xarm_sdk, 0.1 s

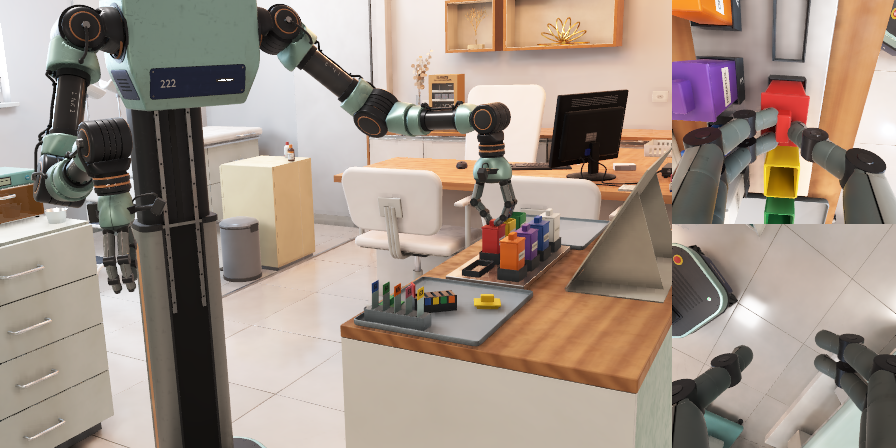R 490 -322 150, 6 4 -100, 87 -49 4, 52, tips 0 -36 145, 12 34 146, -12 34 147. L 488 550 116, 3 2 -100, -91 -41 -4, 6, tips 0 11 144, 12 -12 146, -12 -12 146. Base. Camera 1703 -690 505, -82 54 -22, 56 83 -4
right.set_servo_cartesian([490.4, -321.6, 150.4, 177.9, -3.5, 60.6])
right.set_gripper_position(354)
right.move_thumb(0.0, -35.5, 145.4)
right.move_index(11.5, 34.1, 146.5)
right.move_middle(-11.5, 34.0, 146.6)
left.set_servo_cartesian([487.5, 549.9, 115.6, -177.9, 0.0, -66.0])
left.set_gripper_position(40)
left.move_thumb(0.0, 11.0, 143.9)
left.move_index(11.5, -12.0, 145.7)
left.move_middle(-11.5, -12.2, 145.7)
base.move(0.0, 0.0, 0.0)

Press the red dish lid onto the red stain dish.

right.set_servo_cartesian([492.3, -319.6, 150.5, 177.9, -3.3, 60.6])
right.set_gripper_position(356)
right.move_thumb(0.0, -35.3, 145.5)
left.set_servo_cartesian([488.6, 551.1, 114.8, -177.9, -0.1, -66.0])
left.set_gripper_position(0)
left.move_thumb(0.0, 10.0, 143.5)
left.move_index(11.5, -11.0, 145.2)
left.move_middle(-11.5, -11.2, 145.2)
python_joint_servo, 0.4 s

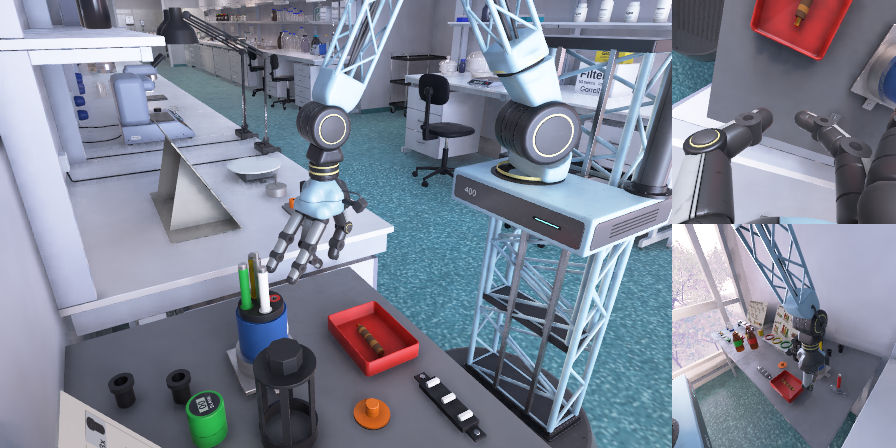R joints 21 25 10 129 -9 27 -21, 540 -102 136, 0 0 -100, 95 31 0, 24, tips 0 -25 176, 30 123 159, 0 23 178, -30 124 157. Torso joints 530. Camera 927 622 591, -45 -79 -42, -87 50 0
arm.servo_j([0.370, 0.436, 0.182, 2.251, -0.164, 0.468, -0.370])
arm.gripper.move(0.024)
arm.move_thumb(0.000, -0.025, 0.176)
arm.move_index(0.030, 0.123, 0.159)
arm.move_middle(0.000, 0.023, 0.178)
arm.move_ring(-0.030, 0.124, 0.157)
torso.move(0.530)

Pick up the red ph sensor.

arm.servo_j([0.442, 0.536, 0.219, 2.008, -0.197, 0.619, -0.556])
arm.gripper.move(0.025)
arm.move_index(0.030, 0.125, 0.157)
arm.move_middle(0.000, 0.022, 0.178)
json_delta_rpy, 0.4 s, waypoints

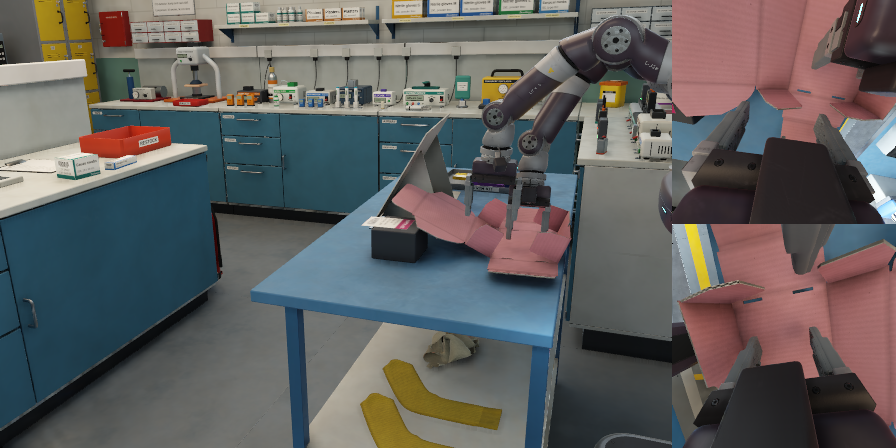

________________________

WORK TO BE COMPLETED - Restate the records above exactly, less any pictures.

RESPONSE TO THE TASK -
xarm_sdk, 0.1 s

R 490 -322 150, 6 4 -100, 87 -49 4, 52, tips 0 -36 145, 12 34 146, -12 34 147. L 488 550 116, 3 2 -100, -91 -41 -4, 6, tips 0 11 144, 12 -12 146, -12 -12 146. Base. Camera 1703 -690 505, -82 54 -22, 56 83 -4
right.set_servo_cartesian([490.4, -321.6, 150.4, 177.9, -3.5, 60.6])
right.set_gripper_position(354)
right.move_thumb(0.0, -35.5, 145.4)
right.move_index(11.5, 34.1, 146.5)
right.move_middle(-11.5, 34.0, 146.6)
left.set_servo_cartesian([487.5, 549.9, 115.6, -177.9, 0.0, -66.0])
left.set_gripper_position(40)
left.move_thumb(0.0, 11.0, 143.9)
left.move_index(11.5, -12.0, 145.7)
left.move_middle(-11.5, -12.2, 145.7)
base.move(0.0, 0.0, 0.0)

Press the red dish lid onto the red stain dish.

right.set_servo_cartesian([492.3, -319.6, 150.5, 177.9, -3.3, 60.6])
right.set_gripper_position(356)
right.move_thumb(0.0, -35.3, 145.5)
left.set_servo_cartesian([488.6, 551.1, 114.8, -177.9, -0.1, -66.0])
left.set_gripper_position(0)
left.move_thumb(0.0, 10.0, 143.5)
left.move_index(11.5, -11.0, 145.2)
left.move_middle(-11.5, -11.2, 145.2)
python_joint_servo, 0.4 s

R joints 21 25 10 129 -9 27 -21, 540 -102 136, 0 0 -100, 95 31 0, 24, tips 0 -25 176, 30 123 159, 0 23 178, -30 124 157. Torso joints 530. Camera 927 622 591, -45 -79 -42, -87 50 0
arm.servo_j([0.370, 0.436, 0.182, 2.251, -0.164, 0.468, -0.370])
arm.gripper.move(0.024)
arm.move_thumb(0.000, -0.025, 0.176)
arm.move_index(0.030, 0.123, 0.159)
arm.move_middle(0.000, 0.023, 0.178)
arm.move_ring(-0.030, 0.124, 0.157)
torso.move(0.530)

Pick up the red ph sensor.

arm.servo_j([0.442, 0.536, 0.219, 2.008, -0.197, 0.619, -0.556])
arm.gripper.move(0.025)
arm.move_index(0.030, 0.125, 0.157)
arm.move_middle(0.000, 0.022, 0.178)
json_delta_rpy, 0.4 s, waypoints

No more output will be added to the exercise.